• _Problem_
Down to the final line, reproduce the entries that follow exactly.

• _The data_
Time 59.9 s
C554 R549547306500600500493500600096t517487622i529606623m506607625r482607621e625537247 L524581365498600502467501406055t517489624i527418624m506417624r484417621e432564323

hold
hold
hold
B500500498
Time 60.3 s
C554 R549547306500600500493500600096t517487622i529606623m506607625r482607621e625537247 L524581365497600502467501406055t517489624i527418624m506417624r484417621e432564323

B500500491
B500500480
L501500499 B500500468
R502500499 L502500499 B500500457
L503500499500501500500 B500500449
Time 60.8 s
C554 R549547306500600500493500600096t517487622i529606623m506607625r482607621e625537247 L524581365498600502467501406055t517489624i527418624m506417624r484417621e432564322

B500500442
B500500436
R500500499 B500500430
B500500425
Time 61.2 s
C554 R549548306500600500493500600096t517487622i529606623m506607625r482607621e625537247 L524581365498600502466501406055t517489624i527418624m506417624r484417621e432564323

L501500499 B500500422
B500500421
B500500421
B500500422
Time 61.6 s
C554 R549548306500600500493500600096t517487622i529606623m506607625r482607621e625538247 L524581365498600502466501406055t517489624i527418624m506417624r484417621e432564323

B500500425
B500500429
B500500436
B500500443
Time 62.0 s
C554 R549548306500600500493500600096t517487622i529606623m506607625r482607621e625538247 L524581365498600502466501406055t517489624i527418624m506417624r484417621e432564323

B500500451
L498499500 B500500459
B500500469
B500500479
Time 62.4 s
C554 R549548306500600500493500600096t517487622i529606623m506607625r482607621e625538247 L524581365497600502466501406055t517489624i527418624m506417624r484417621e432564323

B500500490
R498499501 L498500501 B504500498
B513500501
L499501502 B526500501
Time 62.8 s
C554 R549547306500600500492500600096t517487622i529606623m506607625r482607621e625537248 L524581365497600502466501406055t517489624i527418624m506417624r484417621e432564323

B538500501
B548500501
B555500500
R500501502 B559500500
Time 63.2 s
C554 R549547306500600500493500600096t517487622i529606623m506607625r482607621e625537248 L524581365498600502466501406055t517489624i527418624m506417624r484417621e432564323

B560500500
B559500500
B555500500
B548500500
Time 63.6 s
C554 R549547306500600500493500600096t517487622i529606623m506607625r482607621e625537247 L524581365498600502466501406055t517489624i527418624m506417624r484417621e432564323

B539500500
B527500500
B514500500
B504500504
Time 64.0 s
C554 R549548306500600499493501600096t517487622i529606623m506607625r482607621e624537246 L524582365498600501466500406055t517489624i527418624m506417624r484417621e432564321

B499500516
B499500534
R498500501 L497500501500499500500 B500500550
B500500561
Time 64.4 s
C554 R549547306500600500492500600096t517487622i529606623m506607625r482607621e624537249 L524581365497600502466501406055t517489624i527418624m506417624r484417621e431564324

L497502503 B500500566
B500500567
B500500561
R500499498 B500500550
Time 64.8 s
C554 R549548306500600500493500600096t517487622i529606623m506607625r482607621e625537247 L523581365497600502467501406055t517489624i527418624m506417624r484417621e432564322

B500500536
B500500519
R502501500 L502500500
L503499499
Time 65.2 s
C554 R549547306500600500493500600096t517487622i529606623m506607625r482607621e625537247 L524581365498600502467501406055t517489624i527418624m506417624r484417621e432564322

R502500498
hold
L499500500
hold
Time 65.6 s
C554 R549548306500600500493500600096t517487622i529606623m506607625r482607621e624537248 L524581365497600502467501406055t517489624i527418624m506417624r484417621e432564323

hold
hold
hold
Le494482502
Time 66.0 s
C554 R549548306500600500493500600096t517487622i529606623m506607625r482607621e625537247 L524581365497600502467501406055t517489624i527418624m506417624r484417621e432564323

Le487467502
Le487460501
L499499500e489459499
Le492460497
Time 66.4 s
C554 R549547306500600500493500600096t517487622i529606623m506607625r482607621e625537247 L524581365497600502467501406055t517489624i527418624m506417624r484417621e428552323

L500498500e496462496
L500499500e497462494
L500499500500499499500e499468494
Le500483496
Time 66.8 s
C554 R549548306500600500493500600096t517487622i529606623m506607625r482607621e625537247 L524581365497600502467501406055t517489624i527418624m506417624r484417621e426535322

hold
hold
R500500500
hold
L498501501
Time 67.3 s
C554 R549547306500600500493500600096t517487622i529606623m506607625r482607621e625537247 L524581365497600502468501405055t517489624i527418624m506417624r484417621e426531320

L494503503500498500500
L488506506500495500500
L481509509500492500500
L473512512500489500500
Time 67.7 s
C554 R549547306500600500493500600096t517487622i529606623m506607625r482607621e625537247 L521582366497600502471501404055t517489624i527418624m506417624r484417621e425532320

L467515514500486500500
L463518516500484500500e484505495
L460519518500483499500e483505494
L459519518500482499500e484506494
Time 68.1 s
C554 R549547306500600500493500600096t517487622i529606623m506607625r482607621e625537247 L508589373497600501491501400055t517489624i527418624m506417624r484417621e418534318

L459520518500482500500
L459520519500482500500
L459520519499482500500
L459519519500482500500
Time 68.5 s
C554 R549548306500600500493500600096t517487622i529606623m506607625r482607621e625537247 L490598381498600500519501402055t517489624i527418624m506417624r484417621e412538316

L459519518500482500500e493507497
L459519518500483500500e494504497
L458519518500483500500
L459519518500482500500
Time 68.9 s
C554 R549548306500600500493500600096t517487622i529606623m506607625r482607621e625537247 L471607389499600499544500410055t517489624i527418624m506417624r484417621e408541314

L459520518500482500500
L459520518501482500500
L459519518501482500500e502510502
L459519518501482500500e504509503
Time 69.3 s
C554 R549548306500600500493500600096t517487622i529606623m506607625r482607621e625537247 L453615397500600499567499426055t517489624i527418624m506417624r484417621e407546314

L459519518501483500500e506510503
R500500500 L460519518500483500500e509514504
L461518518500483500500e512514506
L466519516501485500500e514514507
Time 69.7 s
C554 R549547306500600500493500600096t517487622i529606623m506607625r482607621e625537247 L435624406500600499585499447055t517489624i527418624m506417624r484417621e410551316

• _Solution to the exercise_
Time 59.9 s
C554 R549547306500600500493500600096t517487622i529606623m506607625r482607621e625537247 L524581365498600502467501406055t517489624i527418624m506417624r484417621e432564323

hold
hold
hold
B500500498
Time 60.3 s
C554 R549547306500600500493500600096t517487622i529606623m506607625r482607621e625537247 L524581365497600502467501406055t517489624i527418624m506417624r484417621e432564323

B500500491
B500500480
L501500499 B500500468
R502500499 L502500499 B500500457
L503500499500501500500 B500500449
Time 60.8 s
C554 R549547306500600500493500600096t517487622i529606623m506607625r482607621e625537247 L524581365498600502467501406055t517489624i527418624m506417624r484417621e432564322

B500500442
B500500436
R500500499 B500500430
B500500425
Time 61.2 s
C554 R549548306500600500493500600096t517487622i529606623m506607625r482607621e625537247 L524581365498600502466501406055t517489624i527418624m506417624r484417621e432564323

L501500499 B500500422
B500500421
B500500421
B500500422
Time 61.6 s
C554 R549548306500600500493500600096t517487622i529606623m506607625r482607621e625538247 L524581365498600502466501406055t517489624i527418624m506417624r484417621e432564323

B500500425
B500500429
B500500436
B500500443
Time 62.0 s
C554 R549548306500600500493500600096t517487622i529606623m506607625r482607621e625538247 L524581365498600502466501406055t517489624i527418624m506417624r484417621e432564323

B500500451
L498499500 B500500459
B500500469
B500500479
Time 62.4 s
C554 R549548306500600500493500600096t517487622i529606623m506607625r482607621e625538247 L524581365497600502466501406055t517489624i527418624m506417624r484417621e432564323

B500500490
R498499501 L498500501 B504500498
B513500501
L499501502 B526500501
Time 62.8 s
C554 R549547306500600500492500600096t517487622i529606623m506607625r482607621e625537248 L524581365497600502466501406055t517489624i527418624m506417624r484417621e432564323

B538500501
B548500501
B555500500
R500501502 B559500500
Time 63.2 s
C554 R549547306500600500493500600096t517487622i529606623m506607625r482607621e625537248 L524581365498600502466501406055t517489624i527418624m506417624r484417621e432564323

B560500500
B559500500
B555500500
B548500500
Time 63.6 s
C554 R549547306500600500493500600096t517487622i529606623m506607625r482607621e625537247 L524581365498600502466501406055t517489624i527418624m506417624r484417621e432564323

B539500500
B527500500
B514500500
B504500504
Time 64.0 s
C554 R549548306500600499493501600096t517487622i529606623m506607625r482607621e624537246 L524582365498600501466500406055t517489624i527418624m506417624r484417621e432564321

B499500516
B499500534
R498500501 L497500501500499500500 B500500550
B500500561
Time 64.4 s
C554 R549547306500600500492500600096t517487622i529606623m506607625r482607621e624537249 L524581365497600502466501406055t517489624i527418624m506417624r484417621e431564324

L497502503 B500500566
B500500567
B500500561
R500499498 B500500550
Time 64.8 s
C554 R549548306500600500493500600096t517487622i529606623m506607625r482607621e625537247 L523581365497600502467501406055t517489624i527418624m506417624r484417621e432564322

B500500536
B500500519
R502501500 L502500500
L503499499
Time 65.2 s
C554 R549547306500600500493500600096t517487622i529606623m506607625r482607621e625537247 L524581365498600502467501406055t517489624i527418624m506417624r484417621e432564322

R502500498
hold
L499500500
hold
Time 65.6 s
C554 R549548306500600500493500600096t517487622i529606623m506607625r482607621e624537248 L524581365497600502467501406055t517489624i527418624m506417624r484417621e432564323

hold
hold
hold
Le494482502
Time 66.0 s
C554 R549548306500600500493500600096t517487622i529606623m506607625r482607621e625537247 L524581365497600502467501406055t517489624i527418624m506417624r484417621e432564323

Le487467502
Le487460501
L499499500e489459499
Le492460497
Time 66.4 s
C554 R549547306500600500493500600096t517487622i529606623m506607625r482607621e625537247 L524581365497600502467501406055t517489624i527418624m506417624r484417621e428552323

L500498500e496462496
L500499500e497462494
L500499500500499499500e499468494
Le500483496
Time 66.8 s
C554 R549548306500600500493500600096t517487622i529606623m506607625r482607621e625537247 L524581365497600502467501406055t517489624i527418624m506417624r484417621e426535322

hold
hold
R500500500
hold
L498501501
Time 67.3 s
C554 R549547306500600500493500600096t517487622i529606623m506607625r482607621e625537247 L524581365497600502468501405055t517489624i527418624m506417624r484417621e426531320

L494503503500498500500
L488506506500495500500
L481509509500492500500
L473512512500489500500
Time 67.7 s
C554 R549547306500600500493500600096t517487622i529606623m506607625r482607621e625537247 L521582366497600502471501404055t517489624i527418624m506417624r484417621e425532320

L467515514500486500500
L463518516500484500500e484505495
L460519518500483499500e483505494
L459519518500482499500e484506494
Time 68.1 s
C554 R549547306500600500493500600096t517487622i529606623m506607625r482607621e625537247 L508589373497600501491501400055t517489624i527418624m506417624r484417621e418534318

L459520518500482500500
L459520519500482500500
L459520519499482500500
L459519519500482500500
Time 68.5 s
C554 R549548306500600500493500600096t517487622i529606623m506607625r482607621e625537247 L490598381498600500519501402055t517489624i527418624m506417624r484417621e412538316

L459519518500482500500e493507497
L459519518500483500500e494504497
L458519518500483500500
L459519518500482500500
Time 68.9 s
C554 R549548306500600500493500600096t517487622i529606623m506607625r482607621e625537247 L471607389499600499544500410055t517489624i527418624m506417624r484417621e408541314

L459520518500482500500
L459520518501482500500
L459519518501482500500e502510502
L459519518501482500500e504509503
Time 69.3 s
C554 R549548306500600500493500600096t517487622i529606623m506607625r482607621e625537247 L453615397500600499567499426055t517489624i527418624m506417624r484417621e407546314

L459519518501483500500e506510503
R500500500 L460519518500483500500e509514504
L461518518500483500500e512514506
L466519516501485500500e514514507
Time 69.7 s
C554 R549547306500600500493500600096t517487622i529606623m506607625r482607621e625537247 L435624406500600499585499447055t517489624i527418624m506417624r484417621e410551316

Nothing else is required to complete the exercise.